–But many experts think the evidence base is slim at best.
The U.S. Preventive Services Task Force (USPSTF) finalized the update to its guidelines regarding the use of aspirin for the primary prevention of cardiovascular disease and colorectal cancer. The USPSTF is now recommending that people between the ages of 50 and 59 who are at increased risk for cardiovascular disease (10% or greater 10-year risk) and do not have an elevated risk of bleeding should consider aspirin for the primary prevention of both cardiovascular disease and colorectal cancer.
The USPSTF gave a more neutral “C” recommendation for adults 60-69 years of age. The full recommendations, evidence review, and a decision analysis are contained in five papers published in Annals of Internal Medicine.
Low-dose daily aspirin can help prevent heart attacks, ischemic stroke, and colorectal cancer, according to the USPSTF. But aspirin can also cause gastrointestinal bleeding and hemorrhagic strokes, so the benefits must be weighed against the risks.
But, several different experts cautioned, the evidence behind the recommendations is still quite weak.
“What is important to know is that this recommendation is based on only two high quality studies that were not performed recently,” said Harlan Krumholz, MD, of Yale. “The benefit is considered to be modest. And the main point is that this is not a slam-dunk decision; it is highly personal, should be based on each person’s preferences and goals, and it is an ideal setting for shared decision-making.”
Aspirin has been a topic of heated discussion for more than a generation now. Aspirin is still broadly accepted for secondary prevention in patients with known cardiovascular disease. But its role in primary prevention has been debated and is far less accepted than in the past, when many thought it should be a component of a broadly useful polypill.
In 2009, the USPSTF gave a top grade A recommendation for prevention of myocardial infarction (MI) in men aged 45 to 79 and for prevention of stroke in women aged 45 to 79. In the new recommendations, the USPSTF was less supportive (grade B and C) and shrank the age range (50 to 70), noted Sanjay Kaul, MD, of Cedars-Sinai Medical Center in Los Angeles. Earlier USPSTF guidelines discouraged the use of aspirin and nonsteroidal anti-inflamatory drugs (NSAIDs) for the prevention of colorectal cancer. The cancer recommendation is new in the 2015/2016 recommendations.
“The new recommendations appear reasonable,” said Kaul. “The evidentiary support is stronger for both men and women between the ages of 50 and 60 who are at high risk for cardiovascular disease (>10% risk for atherosclerotic CVD over 10 years) and at low bleeding risk, and less strong for men and women between the ages of 60 and 70. Recommendations no longer focus on gender differences (MI benefit seen in men versus stroke benefit seen in women) which was previously driven by a post-hoc analysis of endpoints in the Women’s Health Study, which failed to win on the primary composite endpoint.”
Early supporter of aspirin and the polypill Salim Yusuf, MD, DPhil, of McMaster University in Hamilton, Ontario, said he now believes that there is insufficient evidence to support a primary prevention recommendation:
“The current data with aspirin in primary prevention of CVD are inconclusive as a significant part of the data comes from trials of low-risk people (e.g. physicians and other health professionals). There are several well designed trials in higher-risk people without CVD (e.g. the elderly or those with diabetes or other risk factors) underway and these will help us as their results are expected within the next 5 years.”

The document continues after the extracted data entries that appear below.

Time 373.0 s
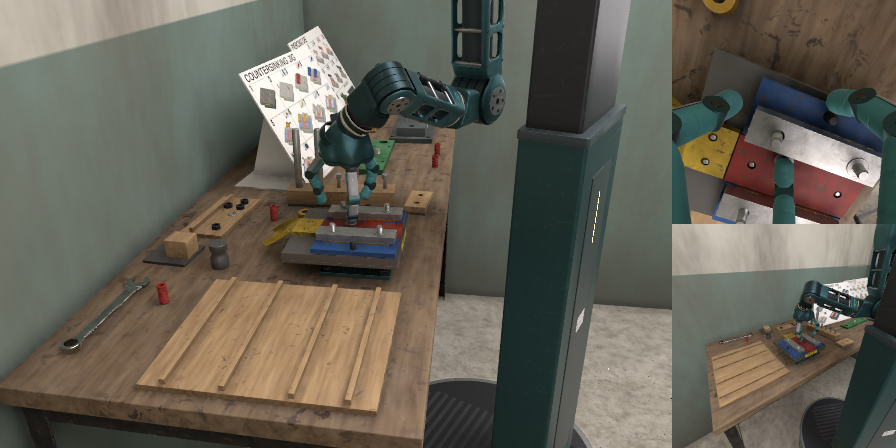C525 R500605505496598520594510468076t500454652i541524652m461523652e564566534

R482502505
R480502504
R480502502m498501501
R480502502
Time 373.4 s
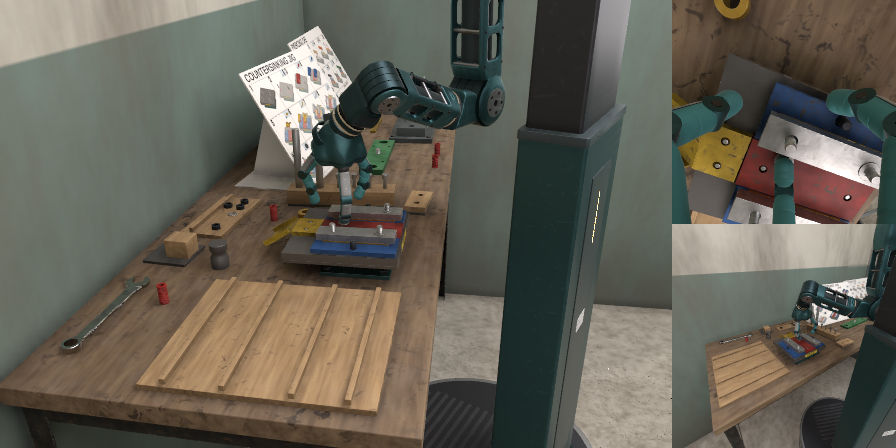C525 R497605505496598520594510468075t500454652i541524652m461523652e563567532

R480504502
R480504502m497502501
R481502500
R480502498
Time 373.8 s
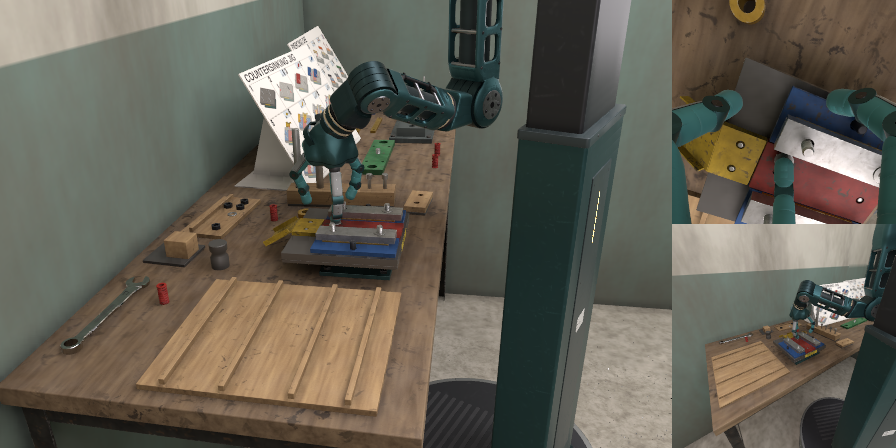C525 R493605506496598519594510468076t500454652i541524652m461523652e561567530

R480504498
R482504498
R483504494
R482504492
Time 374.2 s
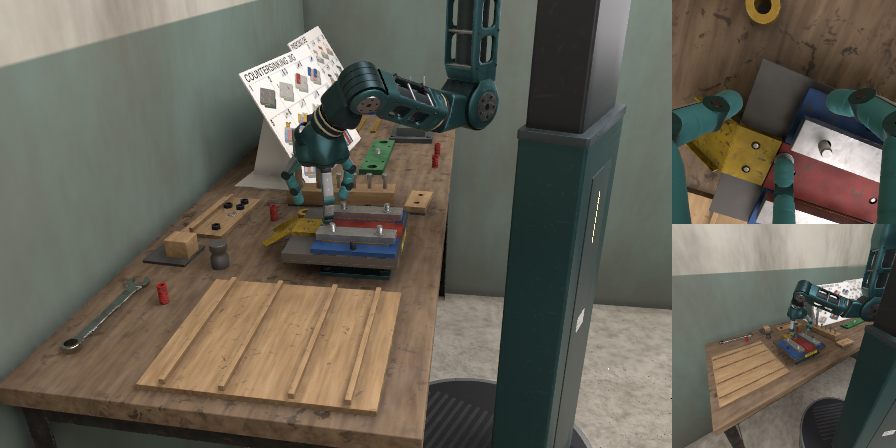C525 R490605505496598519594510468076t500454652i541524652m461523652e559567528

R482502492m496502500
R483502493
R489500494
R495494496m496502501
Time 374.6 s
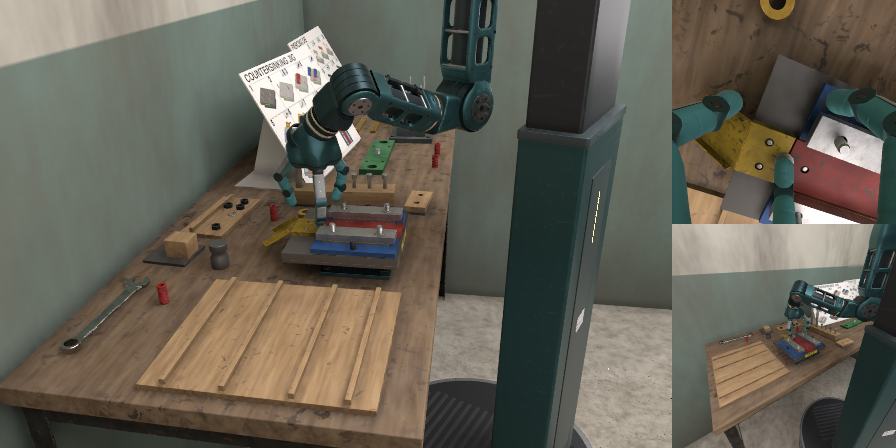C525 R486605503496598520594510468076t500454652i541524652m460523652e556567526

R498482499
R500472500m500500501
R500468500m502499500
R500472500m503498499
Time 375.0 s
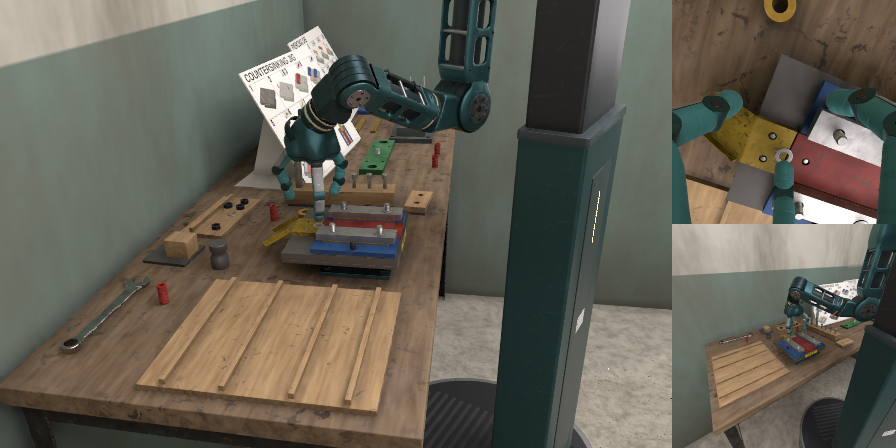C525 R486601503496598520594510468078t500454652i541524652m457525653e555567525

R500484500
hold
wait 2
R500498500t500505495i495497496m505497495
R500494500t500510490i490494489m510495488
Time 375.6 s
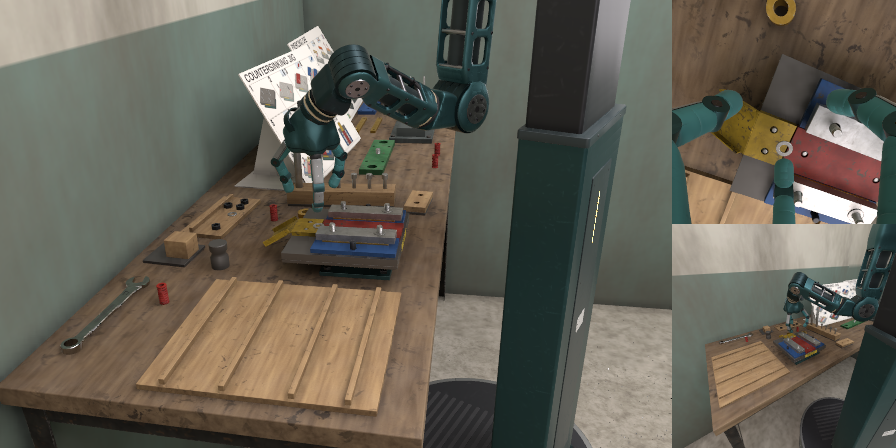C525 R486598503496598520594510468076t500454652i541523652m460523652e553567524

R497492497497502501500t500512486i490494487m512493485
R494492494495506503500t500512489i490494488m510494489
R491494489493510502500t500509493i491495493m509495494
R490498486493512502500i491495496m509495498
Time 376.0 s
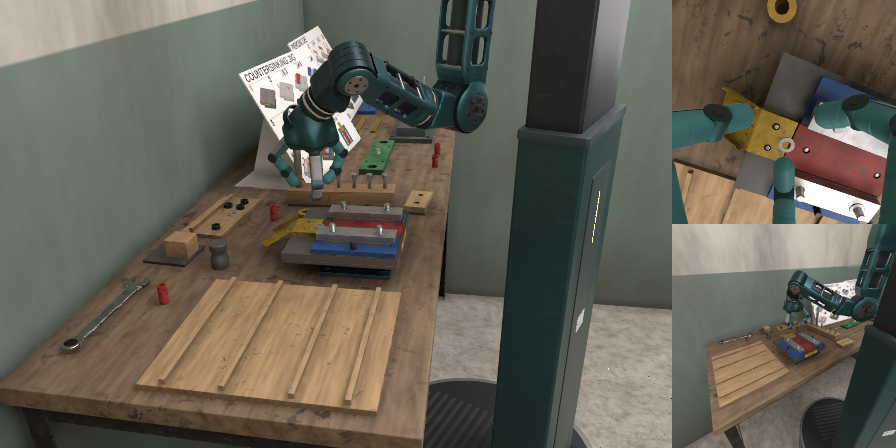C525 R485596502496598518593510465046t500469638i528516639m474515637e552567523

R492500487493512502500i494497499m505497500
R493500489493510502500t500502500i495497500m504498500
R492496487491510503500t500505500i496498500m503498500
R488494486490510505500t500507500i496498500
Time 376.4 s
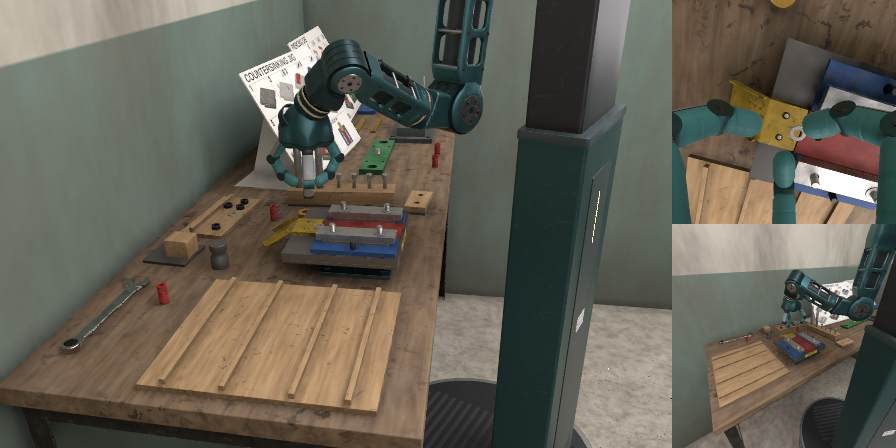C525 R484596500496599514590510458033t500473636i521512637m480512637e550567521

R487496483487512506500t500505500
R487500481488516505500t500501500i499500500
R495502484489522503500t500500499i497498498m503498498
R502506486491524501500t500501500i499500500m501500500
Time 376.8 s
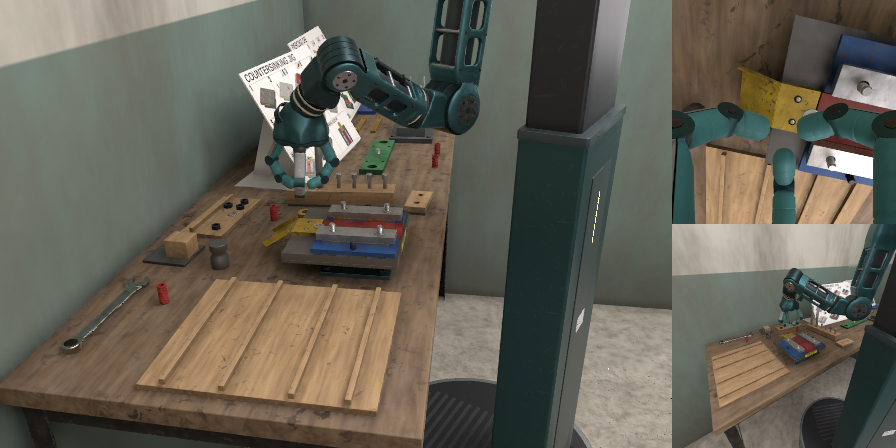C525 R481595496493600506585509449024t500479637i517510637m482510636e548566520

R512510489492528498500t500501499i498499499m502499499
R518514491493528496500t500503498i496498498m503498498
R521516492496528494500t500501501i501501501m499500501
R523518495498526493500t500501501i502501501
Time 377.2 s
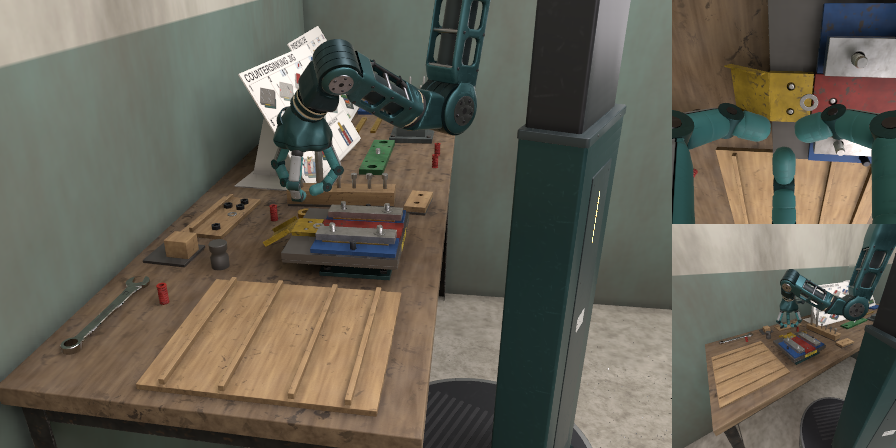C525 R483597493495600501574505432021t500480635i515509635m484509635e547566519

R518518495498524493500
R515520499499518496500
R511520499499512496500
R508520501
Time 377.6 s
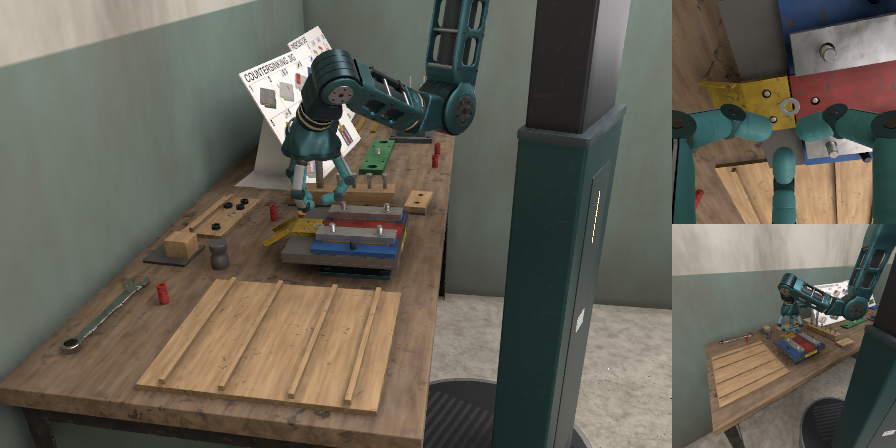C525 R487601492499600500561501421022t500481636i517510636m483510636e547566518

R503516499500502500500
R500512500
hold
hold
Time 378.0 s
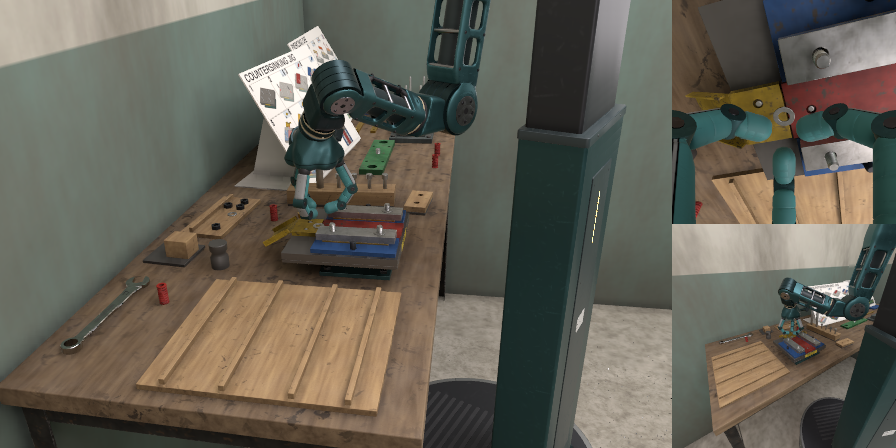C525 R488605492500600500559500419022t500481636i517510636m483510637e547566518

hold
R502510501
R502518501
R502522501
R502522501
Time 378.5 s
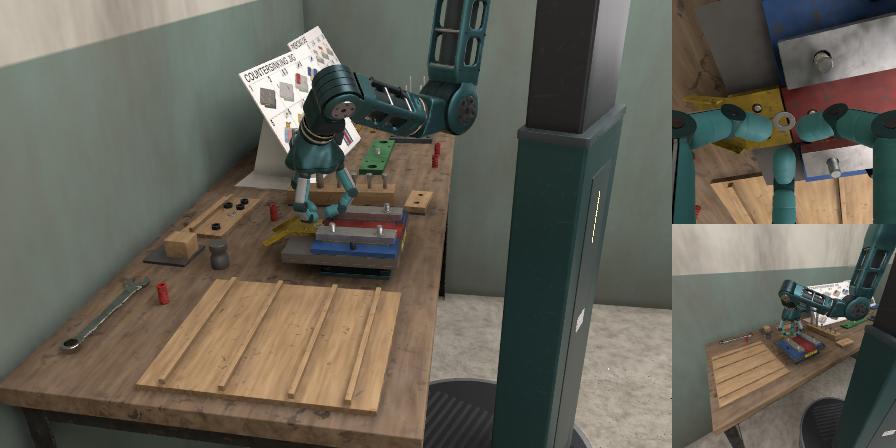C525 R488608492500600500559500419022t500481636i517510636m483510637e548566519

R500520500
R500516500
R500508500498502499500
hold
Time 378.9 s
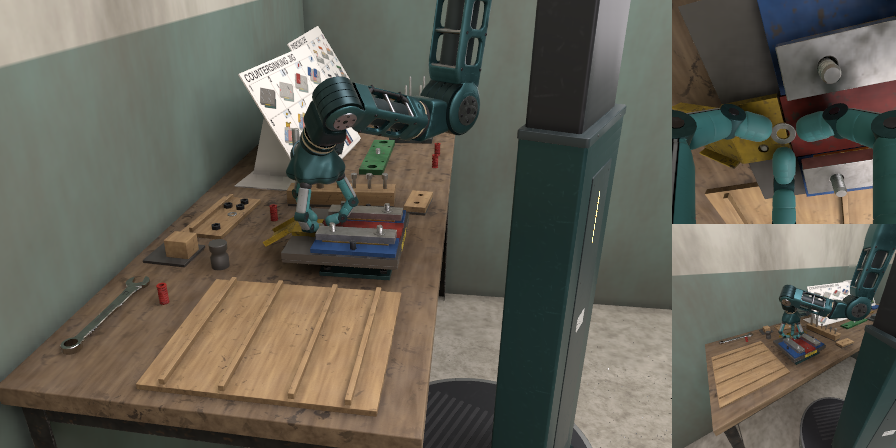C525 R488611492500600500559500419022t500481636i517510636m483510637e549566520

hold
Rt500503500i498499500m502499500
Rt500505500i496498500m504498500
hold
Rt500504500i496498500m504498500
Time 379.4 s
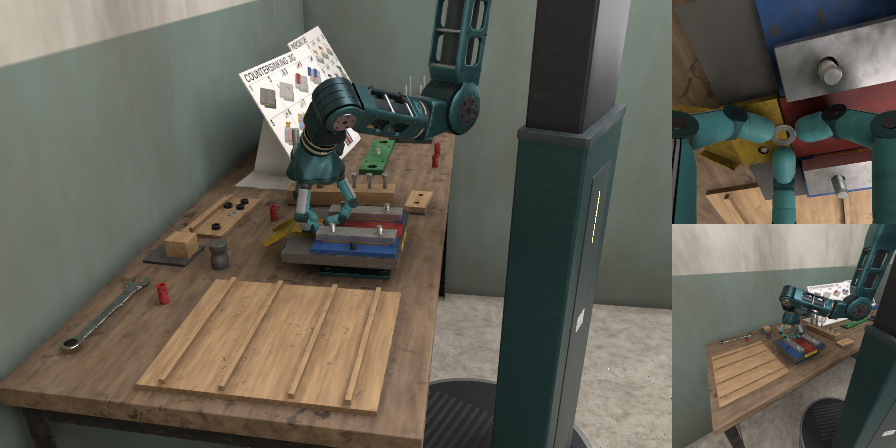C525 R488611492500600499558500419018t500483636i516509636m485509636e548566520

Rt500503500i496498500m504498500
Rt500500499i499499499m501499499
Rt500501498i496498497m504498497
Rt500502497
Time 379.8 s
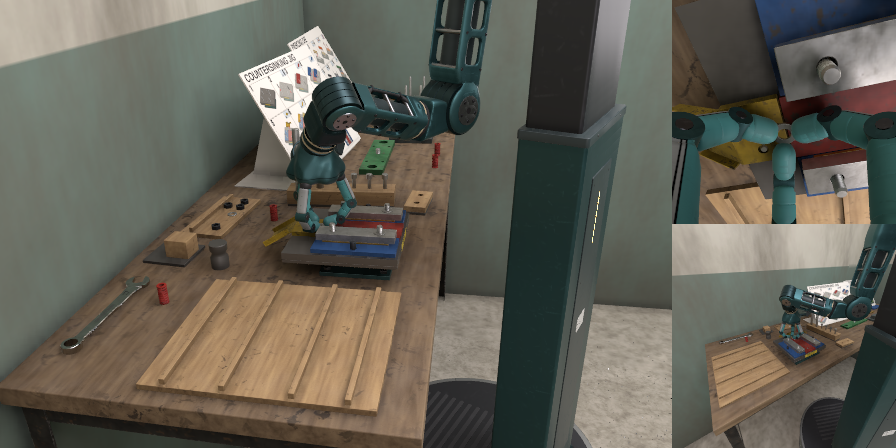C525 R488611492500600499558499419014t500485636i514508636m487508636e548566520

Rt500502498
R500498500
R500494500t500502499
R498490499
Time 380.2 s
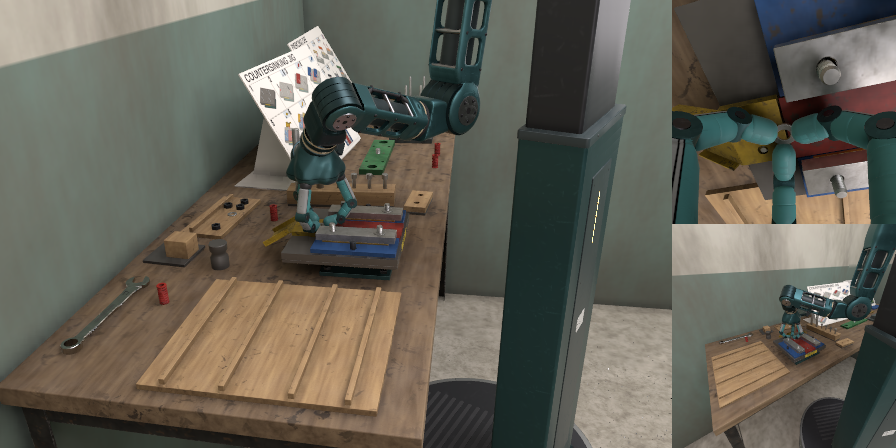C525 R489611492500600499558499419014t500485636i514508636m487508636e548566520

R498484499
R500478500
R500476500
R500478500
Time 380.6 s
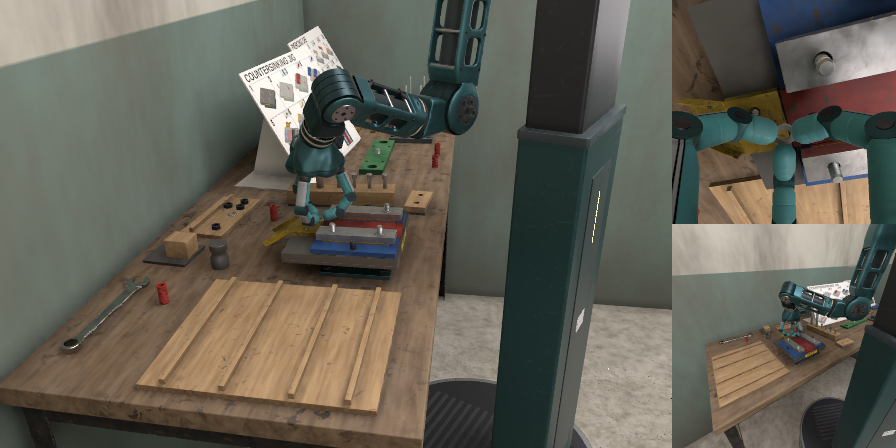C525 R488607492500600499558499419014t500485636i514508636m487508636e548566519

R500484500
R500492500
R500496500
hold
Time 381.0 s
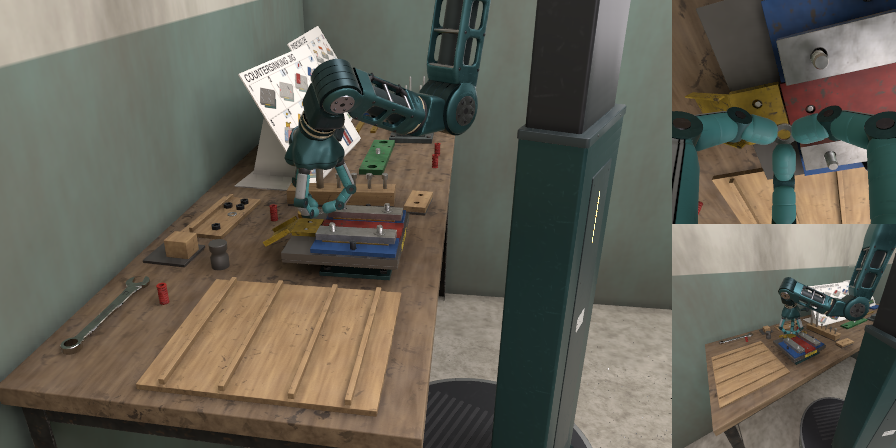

Yusuf said the possibility that aspirin might prevent cancer, especially colorectal cancer, “is intriguing and is also being prospectively studied.”
“Let’s wait for all these trials before we develop the final word regarding aspirin in primary prevention,” said Yusuf. “In the meantime, statins may be a better bet in primary prevention based on the totality of the evidence— along with avoidance of tobacco, blood pressure control in hypertension, and regular exercise and perhaps a prudent diet, such as the Mediterranean diet.”
Kaul pointed out that the FDA has not approved a primary prevention indication for aspirin:
“It is important to understand why the FDA does not consider aspirin treatment to yield a favorable benefit-risk balance for primary prevention of CVD. None of the nearly dozen individual studies, including those conducted in patients with diabetes, have yielded a positive outcome benefit with respect to MI, stroke or mortality. Not many recall that the most famous study, the Physician’s health Study, was stopped prematurely because of futility! It is only when one pools the data that a modest treatment benefit becomes apparent.
The FDA does not view meta-analysis as sufficiently robust approach to approve drugs or biologics. It views meta-analysis as observational with all its limitations; hence it has limited utility for regulatory decisions. Moreover, the meta-analytic results are not adjusted for multiple comparisons, thereby inflating the potential of false-positive or Type 1 errors. Furthermore, the positive predictive value of meta-analytic results of small, inconclusive trials is very low, i.e., it has low replicability. The FDA will only consider meta-analysis for sparse safety data as they have done for assessing CV risk associated with diabetes drugs.”